Mother-of-seven Laila opens a box containing insulation packaging that will keep her family warm this winter.

Mother-of-seven Laila opens a box containing insulation packaging that will keep her family warm this winter. © UNHCR/N.Colt

ARBAT, Iraq, December 30 (UNHCR) More than 3,000 internally displaced Iraqis are living in Arbat camp three months after it opened to shelter to some of the 2 million people uprooted by conflict in northern and central Iraq in 2014.

They comprise some 660 families, including 40-year-old Laila, her husband Khalaf and their seven children. The family from Sinjar fled to the city of Suleymaniyah in northern Iraq’s Kurdistan region in August to escape the deadly advance in other parts of the country of militant forces.

They stayed in a partly built building with no windows or doors, but when temperatures began to drop in early December, and the US$200 monthly rent became too much to pay, Laila and Khalaf opted to move to one of Iraq’s growing number of tented camps.

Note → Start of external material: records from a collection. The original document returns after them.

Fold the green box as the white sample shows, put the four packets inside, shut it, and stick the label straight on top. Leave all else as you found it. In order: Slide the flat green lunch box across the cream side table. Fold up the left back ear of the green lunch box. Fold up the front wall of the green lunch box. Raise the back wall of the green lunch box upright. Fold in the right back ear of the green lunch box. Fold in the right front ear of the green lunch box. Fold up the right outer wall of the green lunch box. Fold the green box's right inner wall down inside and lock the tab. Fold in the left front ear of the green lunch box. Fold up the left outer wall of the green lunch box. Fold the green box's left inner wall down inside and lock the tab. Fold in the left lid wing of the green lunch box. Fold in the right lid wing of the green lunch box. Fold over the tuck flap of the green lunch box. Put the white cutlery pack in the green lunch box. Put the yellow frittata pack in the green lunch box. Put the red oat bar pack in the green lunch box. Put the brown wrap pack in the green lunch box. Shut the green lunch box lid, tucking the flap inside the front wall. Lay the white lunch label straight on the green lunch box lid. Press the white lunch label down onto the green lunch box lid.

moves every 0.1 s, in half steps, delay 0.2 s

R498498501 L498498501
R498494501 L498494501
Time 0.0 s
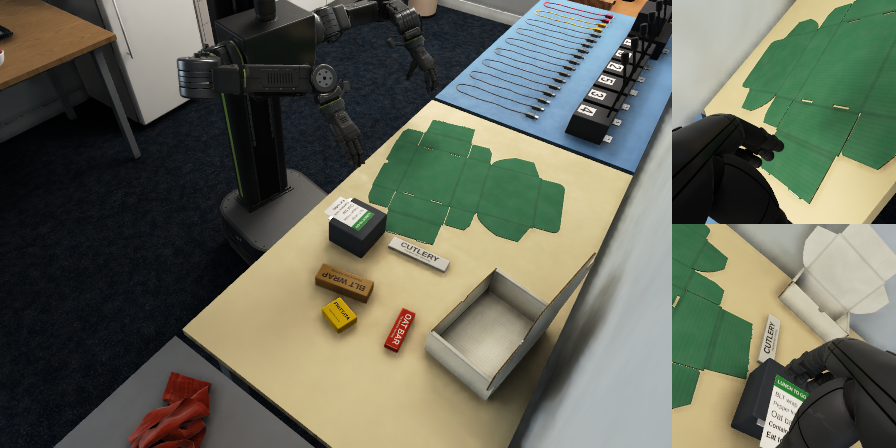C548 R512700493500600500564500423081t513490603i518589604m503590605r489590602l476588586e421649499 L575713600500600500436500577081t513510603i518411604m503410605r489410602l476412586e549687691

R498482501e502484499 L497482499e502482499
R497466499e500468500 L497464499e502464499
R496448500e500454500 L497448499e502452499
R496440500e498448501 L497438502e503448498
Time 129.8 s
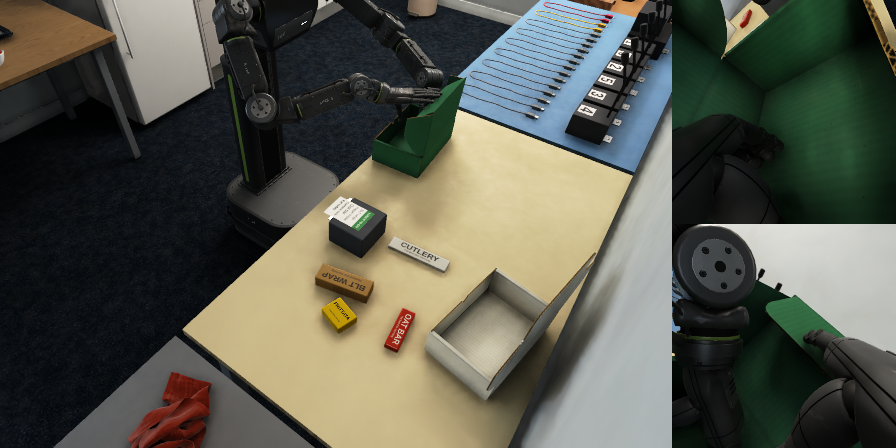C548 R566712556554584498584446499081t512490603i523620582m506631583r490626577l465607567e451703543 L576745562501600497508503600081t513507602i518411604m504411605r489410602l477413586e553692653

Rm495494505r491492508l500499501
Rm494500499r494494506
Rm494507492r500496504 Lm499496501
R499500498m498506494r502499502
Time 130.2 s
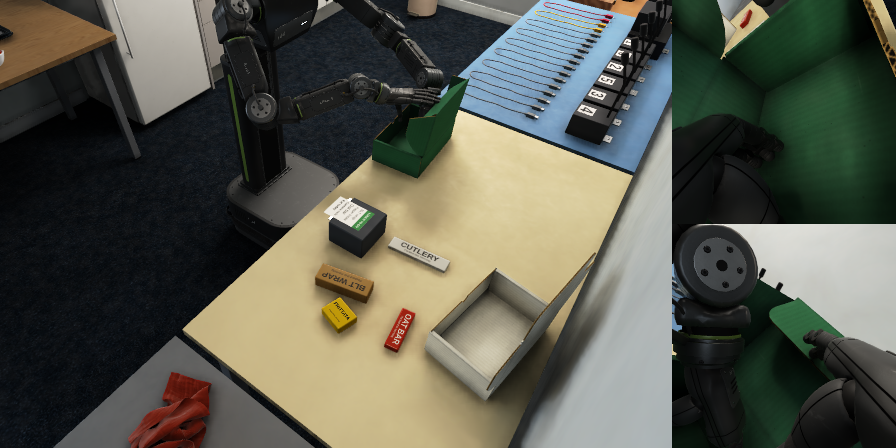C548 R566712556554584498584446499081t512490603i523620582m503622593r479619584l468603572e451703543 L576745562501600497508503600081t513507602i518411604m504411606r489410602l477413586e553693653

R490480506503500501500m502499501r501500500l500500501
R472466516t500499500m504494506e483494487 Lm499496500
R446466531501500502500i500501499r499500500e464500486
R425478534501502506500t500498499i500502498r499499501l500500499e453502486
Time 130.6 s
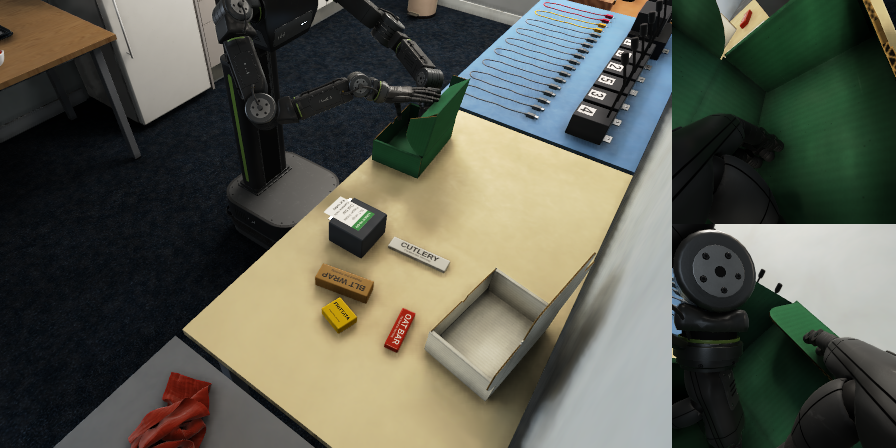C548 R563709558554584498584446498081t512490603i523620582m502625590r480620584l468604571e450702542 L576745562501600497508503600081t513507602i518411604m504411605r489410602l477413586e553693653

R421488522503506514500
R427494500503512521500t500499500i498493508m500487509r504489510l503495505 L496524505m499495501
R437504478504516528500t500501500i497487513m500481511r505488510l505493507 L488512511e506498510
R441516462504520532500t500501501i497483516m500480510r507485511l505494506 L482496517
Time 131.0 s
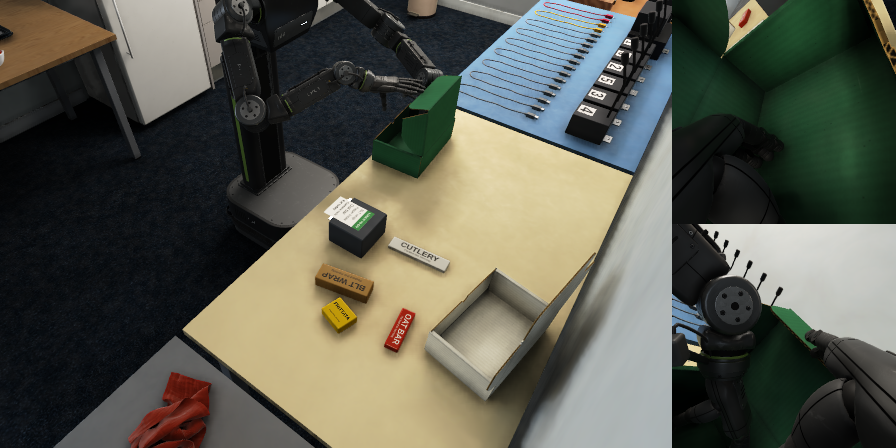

Thousands of other internally displaced people have been doing the same thing as temperatures continue to drop and the job market contracts. Running short of financial resources, they hope to receive winter assistance in the safety of camps from organizations like UNHCR.

A television, satellite dish, bags of clothing, a tricycle and a refrigerator are piled up outside the two UNHCR tents at Arbat camp that Laila and her family now call home. “Tent camps are for those without money and who have nowhere to go,” says 46-year-old Khalaf, a former construction worker in Sinjar. “Those who complain most about living in camps can usually afford to live elsewhere.”

Here in Arbat, there is water, latrines, electricity, children’s areas and a monthly ration of food. But it is far from ideal. Most such camps across Iraq lack hot water while schools are still in the planning stage. Mud is a near-constant companion.

Arbat is just one of 24 camps for displaced Iraqis now open across the country. Another 17 are under construction, with almost all slated for completion by the end of January. There are more than 160,000 people living in these camps, but that number will likely more than double in the next few weeks.

While most of the displaced have now been moved out of schools, there are still tens of thousands living in unfinished buildings, with relatives, in rented apartments or in collective centres.

As of November, an estimated 40 per cent of the 2 million displaced were living in sub-standard shelter—that’s the population that UNHCR and other aid agencies have prioritized to ensure that they will remain warm and dry through the winter.

“We are in a race against the clock here,” says UNHCR Representative in Iraq Neill Wright. “We are making substantial progress, but the sheer numbers of those in need, and the fact that they are spread out across some 2,000 sites across Iraq, makes it a daunting challenge.”

The weatherproofing of thousands of houses and collective centres is under way, and, since early November, UNHCR has been airlifting to Iraq 25,000 tent insulation kits from a factory in Pakistan. Thousands have been distributed, tent-by-tent, to camp populations. The priority is to help those living in high elevations where the winter snow is falling.

One of those camps is Arbat. Earlier this month, on their move-in day, the Laila and her family received their tent insulation kit. Within 30 minutes they had laid out the polystyrene flooring panels and hung fibre liners along the walls— essentially creating a tent within a tent. Laila says camp life is far from ideal, but this winter, they can plan on being warm and dry.